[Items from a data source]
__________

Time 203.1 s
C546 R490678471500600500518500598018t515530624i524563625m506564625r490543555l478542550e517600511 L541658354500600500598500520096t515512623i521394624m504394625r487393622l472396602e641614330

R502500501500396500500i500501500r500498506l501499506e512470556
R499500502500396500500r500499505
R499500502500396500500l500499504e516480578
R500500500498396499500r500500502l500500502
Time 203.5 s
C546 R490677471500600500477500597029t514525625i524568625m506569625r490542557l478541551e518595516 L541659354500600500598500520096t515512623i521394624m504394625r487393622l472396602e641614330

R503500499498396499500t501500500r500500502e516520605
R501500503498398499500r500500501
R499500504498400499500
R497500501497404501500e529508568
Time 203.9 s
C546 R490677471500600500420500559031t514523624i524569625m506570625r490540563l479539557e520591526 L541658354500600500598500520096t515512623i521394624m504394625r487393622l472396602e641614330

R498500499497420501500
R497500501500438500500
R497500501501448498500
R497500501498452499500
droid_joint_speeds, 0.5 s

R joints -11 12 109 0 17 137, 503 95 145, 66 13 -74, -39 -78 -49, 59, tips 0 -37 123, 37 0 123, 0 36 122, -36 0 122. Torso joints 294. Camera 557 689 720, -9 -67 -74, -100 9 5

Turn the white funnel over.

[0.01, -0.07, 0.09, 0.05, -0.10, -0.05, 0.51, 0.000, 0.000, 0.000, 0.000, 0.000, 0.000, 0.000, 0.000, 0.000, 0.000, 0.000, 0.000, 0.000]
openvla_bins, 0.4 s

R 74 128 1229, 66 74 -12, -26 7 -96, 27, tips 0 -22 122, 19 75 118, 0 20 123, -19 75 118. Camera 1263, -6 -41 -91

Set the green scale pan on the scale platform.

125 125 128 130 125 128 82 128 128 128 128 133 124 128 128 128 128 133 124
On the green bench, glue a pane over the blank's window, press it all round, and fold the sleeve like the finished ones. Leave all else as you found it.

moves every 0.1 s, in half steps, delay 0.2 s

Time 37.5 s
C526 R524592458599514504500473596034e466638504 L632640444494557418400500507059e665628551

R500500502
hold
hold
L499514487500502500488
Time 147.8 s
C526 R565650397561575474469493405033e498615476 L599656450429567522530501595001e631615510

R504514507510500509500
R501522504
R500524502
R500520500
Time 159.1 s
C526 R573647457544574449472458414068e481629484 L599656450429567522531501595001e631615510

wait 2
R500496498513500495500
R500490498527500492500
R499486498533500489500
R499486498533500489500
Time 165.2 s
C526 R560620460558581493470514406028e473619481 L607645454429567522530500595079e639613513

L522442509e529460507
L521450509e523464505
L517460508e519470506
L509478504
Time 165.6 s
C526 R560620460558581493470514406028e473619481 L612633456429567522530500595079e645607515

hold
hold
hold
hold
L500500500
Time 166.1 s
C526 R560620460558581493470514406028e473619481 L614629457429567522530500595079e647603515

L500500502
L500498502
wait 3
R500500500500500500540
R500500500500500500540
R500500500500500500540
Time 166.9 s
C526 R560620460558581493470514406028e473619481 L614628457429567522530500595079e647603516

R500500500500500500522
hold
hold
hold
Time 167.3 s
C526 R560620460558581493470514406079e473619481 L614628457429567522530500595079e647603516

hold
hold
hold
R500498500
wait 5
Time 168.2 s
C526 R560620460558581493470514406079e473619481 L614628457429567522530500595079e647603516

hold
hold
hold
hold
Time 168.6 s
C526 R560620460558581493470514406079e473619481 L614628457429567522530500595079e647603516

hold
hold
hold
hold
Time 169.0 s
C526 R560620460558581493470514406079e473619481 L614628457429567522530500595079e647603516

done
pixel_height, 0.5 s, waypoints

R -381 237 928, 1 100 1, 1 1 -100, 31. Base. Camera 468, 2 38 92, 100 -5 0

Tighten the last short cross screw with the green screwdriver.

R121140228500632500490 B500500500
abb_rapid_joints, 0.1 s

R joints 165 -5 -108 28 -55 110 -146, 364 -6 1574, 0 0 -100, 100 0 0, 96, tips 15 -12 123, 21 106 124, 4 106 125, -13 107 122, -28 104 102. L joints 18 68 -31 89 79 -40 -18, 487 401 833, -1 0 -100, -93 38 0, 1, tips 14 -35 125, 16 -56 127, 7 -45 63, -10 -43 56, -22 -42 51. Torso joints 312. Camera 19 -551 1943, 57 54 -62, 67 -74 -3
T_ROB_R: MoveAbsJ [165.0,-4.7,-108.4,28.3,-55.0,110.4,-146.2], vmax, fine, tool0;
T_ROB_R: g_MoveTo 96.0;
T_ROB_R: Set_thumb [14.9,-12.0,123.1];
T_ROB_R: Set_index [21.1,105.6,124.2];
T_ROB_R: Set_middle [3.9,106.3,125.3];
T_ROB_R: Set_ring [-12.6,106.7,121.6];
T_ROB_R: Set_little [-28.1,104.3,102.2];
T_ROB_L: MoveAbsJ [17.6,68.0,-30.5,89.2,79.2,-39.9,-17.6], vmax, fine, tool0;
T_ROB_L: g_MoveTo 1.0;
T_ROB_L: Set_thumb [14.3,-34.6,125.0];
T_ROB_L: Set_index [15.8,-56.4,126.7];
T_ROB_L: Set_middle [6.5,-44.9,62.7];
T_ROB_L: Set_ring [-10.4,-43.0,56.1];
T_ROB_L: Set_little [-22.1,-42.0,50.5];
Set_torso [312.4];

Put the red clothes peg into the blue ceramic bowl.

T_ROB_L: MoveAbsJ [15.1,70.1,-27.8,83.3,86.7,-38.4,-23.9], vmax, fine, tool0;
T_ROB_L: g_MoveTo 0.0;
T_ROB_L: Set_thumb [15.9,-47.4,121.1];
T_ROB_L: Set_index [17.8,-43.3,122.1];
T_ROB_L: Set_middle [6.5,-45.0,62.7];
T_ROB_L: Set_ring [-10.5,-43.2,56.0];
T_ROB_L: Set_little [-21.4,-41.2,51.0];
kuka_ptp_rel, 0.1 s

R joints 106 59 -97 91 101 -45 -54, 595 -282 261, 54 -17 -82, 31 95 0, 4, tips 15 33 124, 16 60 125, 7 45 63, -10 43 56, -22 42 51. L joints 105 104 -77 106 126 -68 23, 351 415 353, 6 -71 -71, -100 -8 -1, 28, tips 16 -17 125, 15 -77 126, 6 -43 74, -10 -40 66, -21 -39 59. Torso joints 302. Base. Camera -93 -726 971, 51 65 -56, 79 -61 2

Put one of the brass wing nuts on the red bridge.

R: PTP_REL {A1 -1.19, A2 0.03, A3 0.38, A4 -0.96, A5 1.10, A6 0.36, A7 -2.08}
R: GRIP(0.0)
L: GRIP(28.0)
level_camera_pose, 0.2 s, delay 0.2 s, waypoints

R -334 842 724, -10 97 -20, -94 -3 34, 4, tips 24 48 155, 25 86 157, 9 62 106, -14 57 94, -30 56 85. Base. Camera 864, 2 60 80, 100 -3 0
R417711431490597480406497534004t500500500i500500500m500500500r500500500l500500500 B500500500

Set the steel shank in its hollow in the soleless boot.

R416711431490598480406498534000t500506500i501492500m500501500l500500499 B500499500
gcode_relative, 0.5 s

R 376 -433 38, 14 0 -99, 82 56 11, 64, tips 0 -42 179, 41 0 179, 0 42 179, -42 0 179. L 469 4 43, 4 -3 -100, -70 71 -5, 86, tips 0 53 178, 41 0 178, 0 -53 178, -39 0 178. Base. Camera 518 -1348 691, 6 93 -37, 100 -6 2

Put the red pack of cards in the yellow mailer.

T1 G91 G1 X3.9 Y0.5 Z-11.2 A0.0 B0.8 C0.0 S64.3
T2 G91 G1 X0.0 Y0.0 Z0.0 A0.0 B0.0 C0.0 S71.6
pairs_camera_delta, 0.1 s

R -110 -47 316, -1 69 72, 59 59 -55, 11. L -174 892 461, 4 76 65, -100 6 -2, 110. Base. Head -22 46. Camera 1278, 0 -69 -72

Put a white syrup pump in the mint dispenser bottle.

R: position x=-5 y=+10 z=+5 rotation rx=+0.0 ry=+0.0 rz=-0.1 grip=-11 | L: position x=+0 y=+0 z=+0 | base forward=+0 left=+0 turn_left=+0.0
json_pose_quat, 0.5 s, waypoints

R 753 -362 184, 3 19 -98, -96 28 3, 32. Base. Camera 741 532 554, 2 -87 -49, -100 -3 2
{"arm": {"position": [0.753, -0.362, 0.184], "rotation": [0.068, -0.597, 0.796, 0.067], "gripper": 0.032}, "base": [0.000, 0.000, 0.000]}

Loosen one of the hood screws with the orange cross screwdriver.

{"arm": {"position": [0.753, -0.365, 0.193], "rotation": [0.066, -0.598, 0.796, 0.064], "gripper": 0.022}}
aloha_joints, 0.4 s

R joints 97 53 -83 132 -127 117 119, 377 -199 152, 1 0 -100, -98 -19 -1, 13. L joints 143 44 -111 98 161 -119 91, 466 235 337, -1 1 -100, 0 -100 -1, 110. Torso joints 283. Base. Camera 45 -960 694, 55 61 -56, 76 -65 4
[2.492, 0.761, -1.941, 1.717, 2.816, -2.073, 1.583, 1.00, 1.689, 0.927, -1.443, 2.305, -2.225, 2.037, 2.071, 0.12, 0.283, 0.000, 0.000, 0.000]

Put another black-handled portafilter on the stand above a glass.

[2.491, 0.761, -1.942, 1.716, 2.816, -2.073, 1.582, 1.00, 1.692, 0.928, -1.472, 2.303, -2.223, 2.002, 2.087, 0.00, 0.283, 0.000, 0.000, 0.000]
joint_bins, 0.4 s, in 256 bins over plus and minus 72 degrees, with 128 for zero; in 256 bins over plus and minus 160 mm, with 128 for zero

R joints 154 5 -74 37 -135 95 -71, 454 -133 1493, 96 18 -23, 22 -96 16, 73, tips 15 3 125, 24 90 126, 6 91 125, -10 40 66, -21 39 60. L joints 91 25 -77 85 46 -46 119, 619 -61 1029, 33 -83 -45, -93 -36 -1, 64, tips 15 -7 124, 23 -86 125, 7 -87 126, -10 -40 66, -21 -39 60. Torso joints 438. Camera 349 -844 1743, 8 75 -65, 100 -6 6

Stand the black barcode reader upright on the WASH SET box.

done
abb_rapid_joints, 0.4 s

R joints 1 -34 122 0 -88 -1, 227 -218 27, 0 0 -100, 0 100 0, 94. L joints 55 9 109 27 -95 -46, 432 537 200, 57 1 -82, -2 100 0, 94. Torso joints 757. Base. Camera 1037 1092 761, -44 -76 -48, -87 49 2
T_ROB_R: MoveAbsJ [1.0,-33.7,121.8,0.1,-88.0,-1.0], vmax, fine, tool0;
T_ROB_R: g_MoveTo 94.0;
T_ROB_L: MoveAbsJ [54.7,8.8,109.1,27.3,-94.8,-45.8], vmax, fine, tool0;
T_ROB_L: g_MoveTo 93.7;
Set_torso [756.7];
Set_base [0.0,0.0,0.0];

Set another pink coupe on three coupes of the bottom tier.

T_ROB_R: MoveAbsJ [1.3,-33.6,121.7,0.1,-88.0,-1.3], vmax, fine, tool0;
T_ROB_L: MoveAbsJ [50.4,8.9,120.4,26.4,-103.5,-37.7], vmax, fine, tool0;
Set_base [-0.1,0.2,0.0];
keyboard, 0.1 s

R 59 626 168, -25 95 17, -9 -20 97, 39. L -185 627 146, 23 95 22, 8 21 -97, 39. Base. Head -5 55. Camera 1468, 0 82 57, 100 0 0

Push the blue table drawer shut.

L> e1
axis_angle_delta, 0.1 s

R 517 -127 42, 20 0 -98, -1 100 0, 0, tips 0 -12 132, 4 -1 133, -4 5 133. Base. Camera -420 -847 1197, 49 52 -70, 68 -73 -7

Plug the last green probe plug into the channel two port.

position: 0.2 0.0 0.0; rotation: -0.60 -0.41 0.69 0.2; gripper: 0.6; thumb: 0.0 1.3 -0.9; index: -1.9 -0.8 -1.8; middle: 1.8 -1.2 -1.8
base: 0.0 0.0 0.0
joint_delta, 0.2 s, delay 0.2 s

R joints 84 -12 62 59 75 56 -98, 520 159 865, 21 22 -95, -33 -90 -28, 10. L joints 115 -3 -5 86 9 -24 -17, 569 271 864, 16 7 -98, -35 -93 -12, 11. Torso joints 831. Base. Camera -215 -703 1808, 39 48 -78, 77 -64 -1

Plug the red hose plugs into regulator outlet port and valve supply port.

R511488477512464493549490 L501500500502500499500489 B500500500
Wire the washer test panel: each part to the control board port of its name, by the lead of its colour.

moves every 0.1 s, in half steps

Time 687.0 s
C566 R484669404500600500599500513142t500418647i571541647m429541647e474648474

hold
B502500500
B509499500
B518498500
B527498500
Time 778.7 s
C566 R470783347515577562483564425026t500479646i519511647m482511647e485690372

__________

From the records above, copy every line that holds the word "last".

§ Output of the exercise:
Tighten the last short cross screw with the green screwdriver.
Plug the last green probe plug into the channel two port.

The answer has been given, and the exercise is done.